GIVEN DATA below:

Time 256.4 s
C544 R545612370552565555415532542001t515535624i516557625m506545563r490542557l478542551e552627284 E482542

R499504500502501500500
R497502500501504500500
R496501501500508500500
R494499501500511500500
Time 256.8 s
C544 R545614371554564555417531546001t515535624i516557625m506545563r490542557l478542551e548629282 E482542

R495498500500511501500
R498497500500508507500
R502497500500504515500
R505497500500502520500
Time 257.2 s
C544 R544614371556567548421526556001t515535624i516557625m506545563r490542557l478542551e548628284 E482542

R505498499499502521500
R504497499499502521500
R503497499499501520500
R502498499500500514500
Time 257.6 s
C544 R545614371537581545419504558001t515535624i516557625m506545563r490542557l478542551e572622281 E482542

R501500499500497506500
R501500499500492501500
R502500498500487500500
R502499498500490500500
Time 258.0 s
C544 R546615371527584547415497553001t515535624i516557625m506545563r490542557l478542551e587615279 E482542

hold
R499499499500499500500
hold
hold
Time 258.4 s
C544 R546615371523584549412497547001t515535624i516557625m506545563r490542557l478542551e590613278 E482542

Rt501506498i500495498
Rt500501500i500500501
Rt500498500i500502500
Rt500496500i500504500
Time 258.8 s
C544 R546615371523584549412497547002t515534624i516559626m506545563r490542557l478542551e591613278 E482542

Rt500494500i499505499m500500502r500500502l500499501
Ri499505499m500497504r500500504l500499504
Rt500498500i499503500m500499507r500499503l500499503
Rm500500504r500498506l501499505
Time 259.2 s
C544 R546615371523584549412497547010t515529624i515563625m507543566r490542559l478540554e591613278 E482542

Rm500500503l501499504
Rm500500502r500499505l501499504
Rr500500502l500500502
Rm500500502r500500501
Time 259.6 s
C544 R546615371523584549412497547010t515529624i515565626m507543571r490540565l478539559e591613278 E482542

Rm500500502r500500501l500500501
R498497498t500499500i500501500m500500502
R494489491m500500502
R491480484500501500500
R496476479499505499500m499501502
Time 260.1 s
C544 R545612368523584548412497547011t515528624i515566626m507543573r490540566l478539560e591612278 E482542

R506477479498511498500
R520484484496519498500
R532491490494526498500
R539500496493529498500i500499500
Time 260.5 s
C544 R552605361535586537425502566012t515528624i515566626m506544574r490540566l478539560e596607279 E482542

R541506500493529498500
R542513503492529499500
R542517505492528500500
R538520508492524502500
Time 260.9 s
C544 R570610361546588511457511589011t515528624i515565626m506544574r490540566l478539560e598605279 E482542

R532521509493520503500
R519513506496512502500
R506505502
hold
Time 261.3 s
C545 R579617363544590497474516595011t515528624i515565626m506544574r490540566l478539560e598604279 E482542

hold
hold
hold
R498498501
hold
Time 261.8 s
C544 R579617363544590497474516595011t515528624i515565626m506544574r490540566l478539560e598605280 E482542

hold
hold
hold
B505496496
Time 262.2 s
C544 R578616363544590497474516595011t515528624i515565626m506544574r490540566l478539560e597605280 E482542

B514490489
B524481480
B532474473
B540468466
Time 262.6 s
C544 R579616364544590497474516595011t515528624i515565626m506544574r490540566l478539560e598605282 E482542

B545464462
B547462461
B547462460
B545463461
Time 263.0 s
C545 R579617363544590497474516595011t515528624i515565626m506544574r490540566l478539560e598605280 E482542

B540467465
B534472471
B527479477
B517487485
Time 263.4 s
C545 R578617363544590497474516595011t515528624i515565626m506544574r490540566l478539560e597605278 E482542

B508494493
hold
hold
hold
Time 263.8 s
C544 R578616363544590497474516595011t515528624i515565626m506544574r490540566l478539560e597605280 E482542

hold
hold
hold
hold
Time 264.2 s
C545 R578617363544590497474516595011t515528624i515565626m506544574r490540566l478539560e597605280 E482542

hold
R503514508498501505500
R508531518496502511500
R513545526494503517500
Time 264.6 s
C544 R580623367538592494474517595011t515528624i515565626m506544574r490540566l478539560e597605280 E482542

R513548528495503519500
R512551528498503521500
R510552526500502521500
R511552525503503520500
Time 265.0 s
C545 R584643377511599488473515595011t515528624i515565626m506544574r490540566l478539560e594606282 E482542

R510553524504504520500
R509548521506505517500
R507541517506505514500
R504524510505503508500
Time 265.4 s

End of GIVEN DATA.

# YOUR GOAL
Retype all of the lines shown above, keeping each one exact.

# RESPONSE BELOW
Time 256.4 s
C544 R545612370552565555415532542001t515535624i516557625m506545563r490542557l478542551e552627284 E482542

R499504500502501500500
R497502500501504500500
R496501501500508500500
R494499501500511500500
Time 256.8 s
C544 R545614371554564555417531546001t515535624i516557625m506545563r490542557l478542551e548629282 E482542

R495498500500511501500
R498497500500508507500
R502497500500504515500
R505497500500502520500
Time 257.2 s
C544 R544614371556567548421526556001t515535624i516557625m506545563r490542557l478542551e548628284 E482542

R505498499499502521500
R504497499499502521500
R503497499499501520500
R502498499500500514500
Time 257.6 s
C544 R545614371537581545419504558001t515535624i516557625m506545563r490542557l478542551e572622281 E482542

R501500499500497506500
R501500499500492501500
R502500498500487500500
R502499498500490500500
Time 258.0 s
C544 R546615371527584547415497553001t515535624i516557625m506545563r490542557l478542551e587615279 E482542

hold
R499499499500499500500
hold
hold
Time 258.4 s
C544 R546615371523584549412497547001t515535624i516557625m506545563r490542557l478542551e590613278 E482542

Rt501506498i500495498
Rt500501500i500500501
Rt500498500i500502500
Rt500496500i500504500
Time 258.8 s
C544 R546615371523584549412497547002t515534624i516559626m506545563r490542557l478542551e591613278 E482542

Rt500494500i499505499m500500502r500500502l500499501
Ri499505499m500497504r500500504l500499504
Rt500498500i499503500m500499507r500499503l500499503
Rm500500504r500498506l501499505
Time 259.2 s
C544 R546615371523584549412497547010t515529624i515563625m507543566r490542559l478540554e591613278 E482542

Rm500500503l501499504
Rm500500502r500499505l501499504
Rr500500502l500500502
Rm500500502r500500501
Time 259.6 s
C544 R546615371523584549412497547010t515529624i515565626m507543571r490540565l478539559e591613278 E482542

Rm500500502r500500501l500500501
R498497498t500499500i500501500m500500502
R494489491m500500502
R491480484500501500500
R496476479499505499500m499501502
Time 260.1 s
C544 R545612368523584548412497547011t515528624i515566626m507543573r490540566l478539560e591612278 E482542

R506477479498511498500
R520484484496519498500
R532491490494526498500
R539500496493529498500i500499500
Time 260.5 s
C544 R552605361535586537425502566012t515528624i515566626m506544574r490540566l478539560e596607279 E482542

R541506500493529498500
R542513503492529499500
R542517505492528500500
R538520508492524502500
Time 260.9 s
C544 R570610361546588511457511589011t515528624i515565626m506544574r490540566l478539560e598605279 E482542

R532521509493520503500
R519513506496512502500
R506505502
hold
Time 261.3 s
C545 R579617363544590497474516595011t515528624i515565626m506544574r490540566l478539560e598604279 E482542

hold
hold
hold
R498498501
hold
Time 261.8 s
C544 R579617363544590497474516595011t515528624i515565626m506544574r490540566l478539560e598605280 E482542

hold
hold
hold
B505496496
Time 262.2 s
C544 R578616363544590497474516595011t515528624i515565626m506544574r490540566l478539560e597605280 E482542

B514490489
B524481480
B532474473
B540468466
Time 262.6 s
C544 R579616364544590497474516595011t515528624i515565626m506544574r490540566l478539560e598605282 E482542

B545464462
B547462461
B547462460
B545463461
Time 263.0 s
C545 R579617363544590497474516595011t515528624i515565626m506544574r490540566l478539560e598605280 E482542

B540467465
B534472471
B527479477
B517487485
Time 263.4 s
C545 R578617363544590497474516595011t515528624i515565626m506544574r490540566l478539560e597605278 E482542

B508494493
hold
hold
hold
Time 263.8 s
C544 R578616363544590497474516595011t515528624i515565626m506544574r490540566l478539560e597605280 E482542

hold
hold
hold
hold
Time 264.2 s
C545 R578617363544590497474516595011t515528624i515565626m506544574r490540566l478539560e597605280 E482542

hold
R503514508498501505500
R508531518496502511500
R513545526494503517500
Time 264.6 s
C544 R580623367538592494474517595011t515528624i515565626m506544574r490540566l478539560e597605280 E482542

R513548528495503519500
R512551528498503521500
R510552526500502521500
R511552525503503520500
Time 265.0 s
C545 R584643377511599488473515595011t515528624i515565626m506544574r490540566l478539560e594606282 E482542

R510553524504504520500
R509548521506505517500
R507541517506505514500
R504524510505503508500
Time 265.4 s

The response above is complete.